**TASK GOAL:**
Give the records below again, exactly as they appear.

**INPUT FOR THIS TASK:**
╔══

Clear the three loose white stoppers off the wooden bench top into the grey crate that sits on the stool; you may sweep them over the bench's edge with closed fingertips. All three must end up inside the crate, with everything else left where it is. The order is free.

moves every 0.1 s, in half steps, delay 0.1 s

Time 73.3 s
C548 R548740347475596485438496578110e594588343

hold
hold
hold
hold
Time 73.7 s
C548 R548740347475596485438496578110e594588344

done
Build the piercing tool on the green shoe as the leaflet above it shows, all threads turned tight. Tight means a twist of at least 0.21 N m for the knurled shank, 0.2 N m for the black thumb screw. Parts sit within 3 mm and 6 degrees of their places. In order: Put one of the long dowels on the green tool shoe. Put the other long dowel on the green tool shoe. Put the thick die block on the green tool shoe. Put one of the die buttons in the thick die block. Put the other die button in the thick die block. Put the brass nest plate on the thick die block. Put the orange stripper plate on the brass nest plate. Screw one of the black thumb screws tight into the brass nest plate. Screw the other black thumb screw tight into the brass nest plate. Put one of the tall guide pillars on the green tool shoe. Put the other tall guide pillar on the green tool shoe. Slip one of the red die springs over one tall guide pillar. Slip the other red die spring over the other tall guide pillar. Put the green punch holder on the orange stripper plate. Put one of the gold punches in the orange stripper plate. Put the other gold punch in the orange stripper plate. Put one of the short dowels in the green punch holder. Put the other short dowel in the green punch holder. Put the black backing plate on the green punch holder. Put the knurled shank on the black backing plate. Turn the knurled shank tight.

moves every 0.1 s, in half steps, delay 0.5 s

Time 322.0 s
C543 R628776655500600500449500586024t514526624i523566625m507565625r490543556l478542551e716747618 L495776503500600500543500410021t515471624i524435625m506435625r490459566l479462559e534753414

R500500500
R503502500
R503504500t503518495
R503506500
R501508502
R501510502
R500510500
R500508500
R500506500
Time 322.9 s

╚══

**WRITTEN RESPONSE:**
Clear the three loose white stoppers off the wooden bench top into the grey crate that sits on the stool; you may sweep them over the bench's edge with closed fingertips. All three must end up inside the crate, with everything else left where it is. The order is free.

moves every 0.1 s, in half steps, delay 0.1 s

Time 73.3 s
C548 R548740347475596485438496578110e594588343

hold
hold
hold
hold
Time 73.7 s
C548 R548740347475596485438496578110e594588344

done
Build the piercing tool on the green shoe as the leaflet above it shows, all threads turned tight. Tight means a twist of at least 0.21 N m for the knurled shank, 0.2 N m for the black thumb screw. Parts sit within 3 mm and 6 degrees of their places. In order: Put one of the long dowels on the green tool shoe. Put the other long dowel on the green tool shoe. Put the thick die block on the green tool shoe. Put one of the die buttons in the thick die block. Put the other die button in the thick die block. Put the brass nest plate on the thick die block. Put the orange stripper plate on the brass nest plate. Screw one of the black thumb screws tight into the brass nest plate. Screw the other black thumb screw tight into the brass nest plate. Put one of the tall guide pillars on the green tool shoe. Put the other tall guide pillar on the green tool shoe. Slip one of the red die springs over one tall guide pillar. Slip the other red die spring over the other tall guide pillar. Put the green punch holder on the orange stripper plate. Put one of the gold punches in the orange stripper plate. Put the other gold punch in the orange stripper plate. Put one of the short dowels in the green punch holder. Put the other short dowel in the green punch holder. Put the black backing plate on the green punch holder. Put the knurled shank on the black backing plate. Turn the knurled shank tight.

moves every 0.1 s, in half steps, delay 0.5 s

Time 322.0 s
C543 R628776655500600500449500586024t514526624i523566625m507565625r490543556l478542551e716747618 L495776503500600500543500410021t515471624i524435625m506435625r490459566l479462559e534753414

R500500500
R503502500
R503504500t503518495
R503506500
R501508502
R501510502
R500510500
R500508500
R500506500
Time 322.9 s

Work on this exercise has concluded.